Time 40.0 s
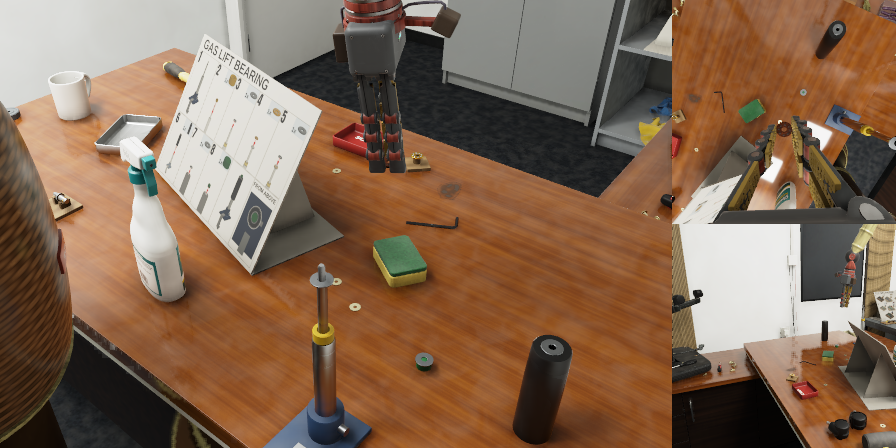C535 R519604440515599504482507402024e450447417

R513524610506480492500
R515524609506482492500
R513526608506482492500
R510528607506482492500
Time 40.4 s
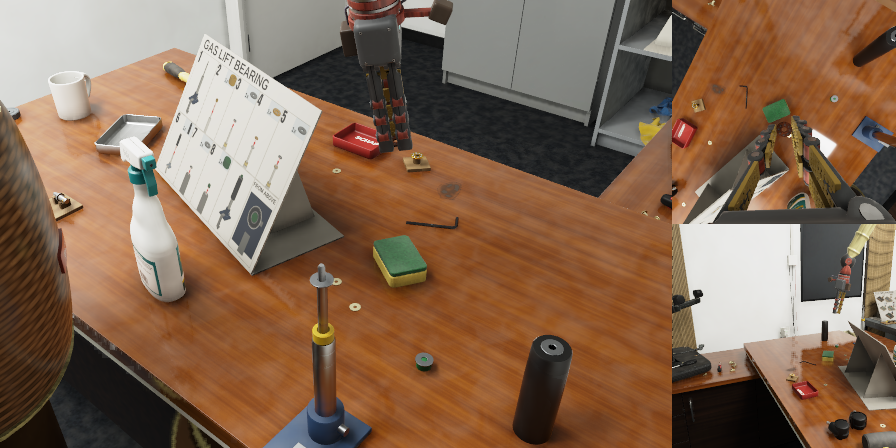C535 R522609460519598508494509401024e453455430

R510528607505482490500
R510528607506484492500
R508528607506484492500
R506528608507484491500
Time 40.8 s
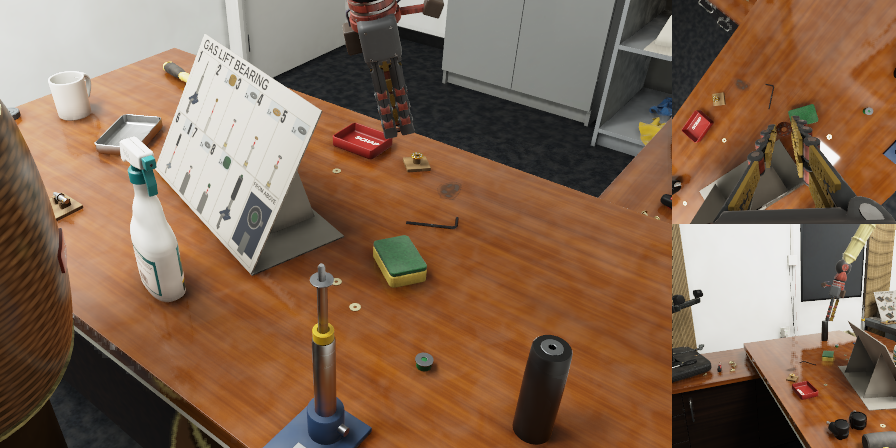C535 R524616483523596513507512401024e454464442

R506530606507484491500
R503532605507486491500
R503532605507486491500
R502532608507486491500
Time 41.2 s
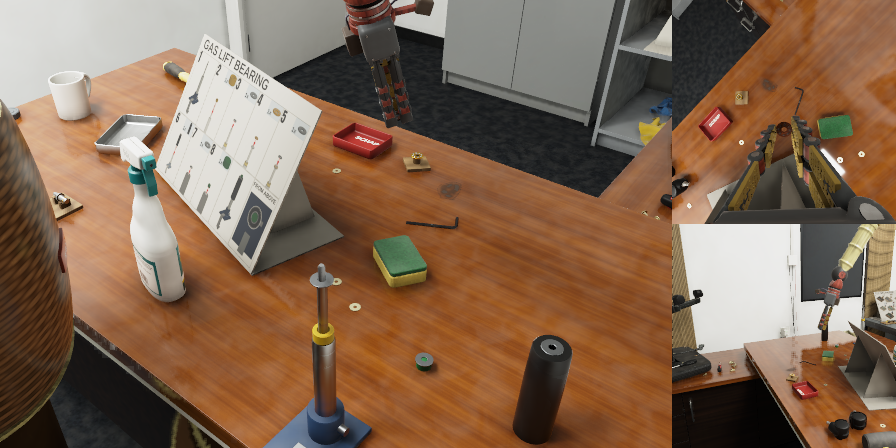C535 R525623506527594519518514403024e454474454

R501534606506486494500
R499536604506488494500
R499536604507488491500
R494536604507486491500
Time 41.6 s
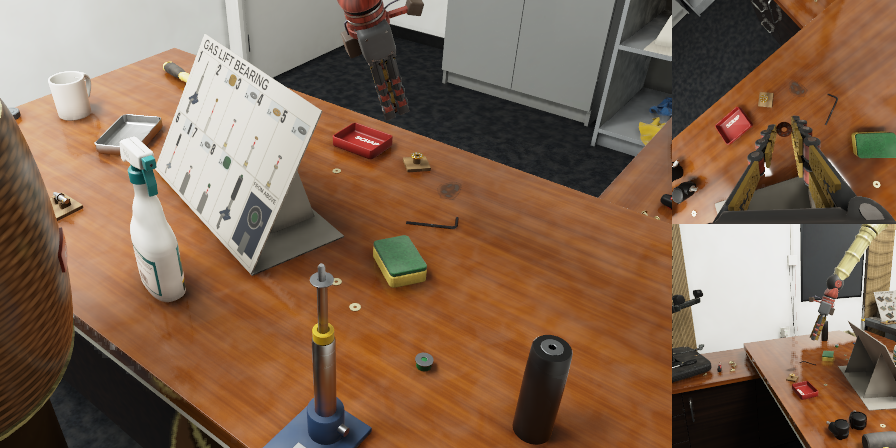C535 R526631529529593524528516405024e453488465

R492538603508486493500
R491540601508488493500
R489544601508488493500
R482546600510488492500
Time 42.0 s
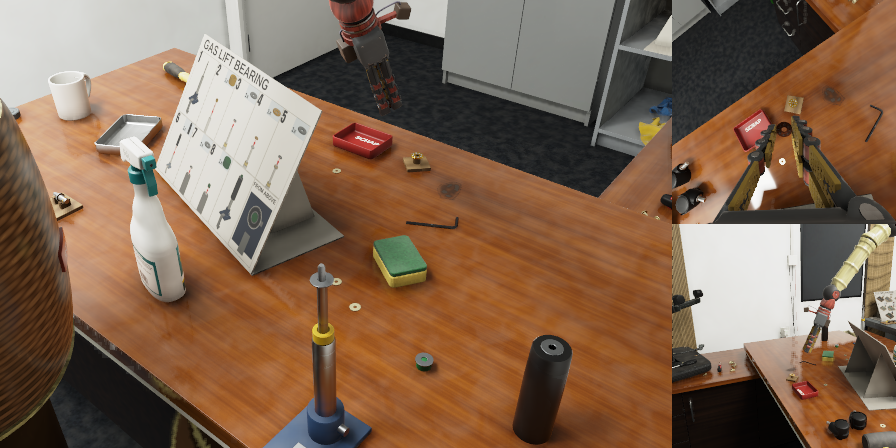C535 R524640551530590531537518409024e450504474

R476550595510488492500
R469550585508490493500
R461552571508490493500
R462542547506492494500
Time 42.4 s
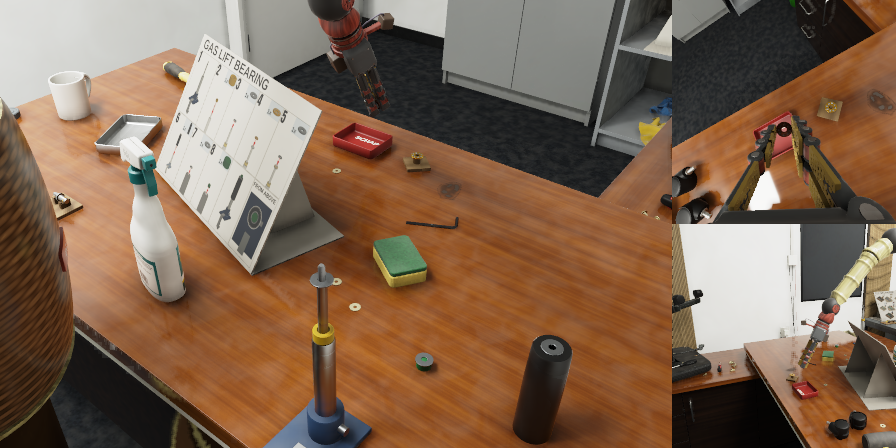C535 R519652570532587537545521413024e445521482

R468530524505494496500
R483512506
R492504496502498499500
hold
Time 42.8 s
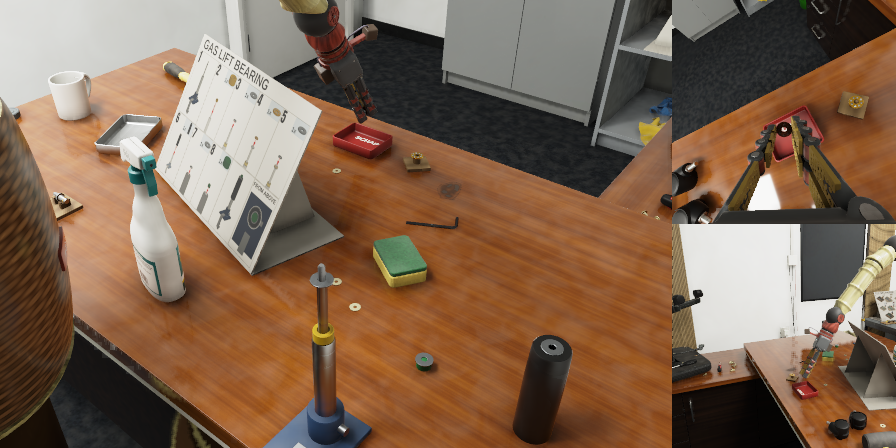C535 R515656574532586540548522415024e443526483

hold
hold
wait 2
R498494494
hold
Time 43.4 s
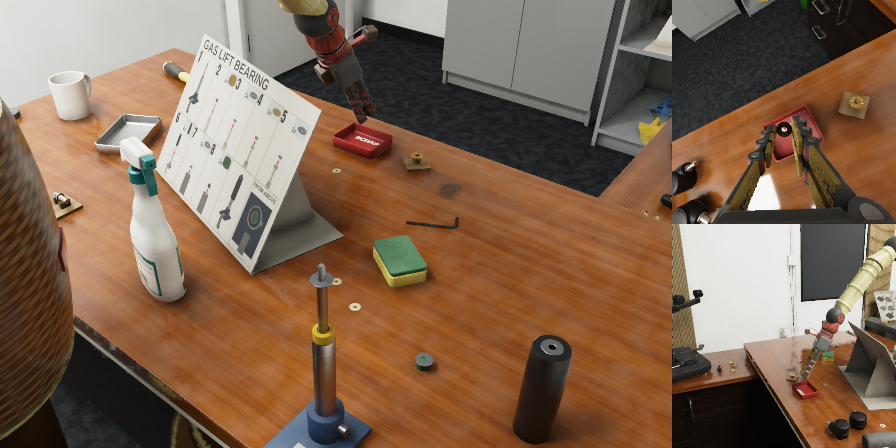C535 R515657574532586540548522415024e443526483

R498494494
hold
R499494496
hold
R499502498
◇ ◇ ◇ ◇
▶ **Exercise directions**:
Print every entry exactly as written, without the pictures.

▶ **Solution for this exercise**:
Time 40.0 s
C535 R519604440515599504482507402024e450447417

R513524610506480492500
R515524609506482492500
R513526608506482492500
R510528607506482492500
Time 40.4 s
C535 R522609460519598508494509401024e453455430

R510528607505482490500
R510528607506484492500
R508528607506484492500
R506528608507484491500
Time 40.8 s
C535 R524616483523596513507512401024e454464442

R506530606507484491500
R503532605507486491500
R503532605507486491500
R502532608507486491500
Time 41.2 s
C535 R525623506527594519518514403024e454474454

R501534606506486494500
R499536604506488494500
R499536604507488491500
R494536604507486491500
Time 41.6 s
C535 R526631529529593524528516405024e453488465

R492538603508486493500
R491540601508488493500
R489544601508488493500
R482546600510488492500
Time 42.0 s
C535 R524640551530590531537518409024e450504474

R476550595510488492500
R469550585508490493500
R461552571508490493500
R462542547506492494500
Time 42.4 s
C535 R519652570532587537545521413024e445521482

R468530524505494496500
R483512506
R492504496502498499500
hold
Time 42.8 s
C535 R515656574532586540548522415024e443526483

hold
hold
wait 2
R498494494
hold
Time 43.4 s
C535 R515657574532586540548522415024e443526483

R498494494
hold
R499494496
hold
R499502498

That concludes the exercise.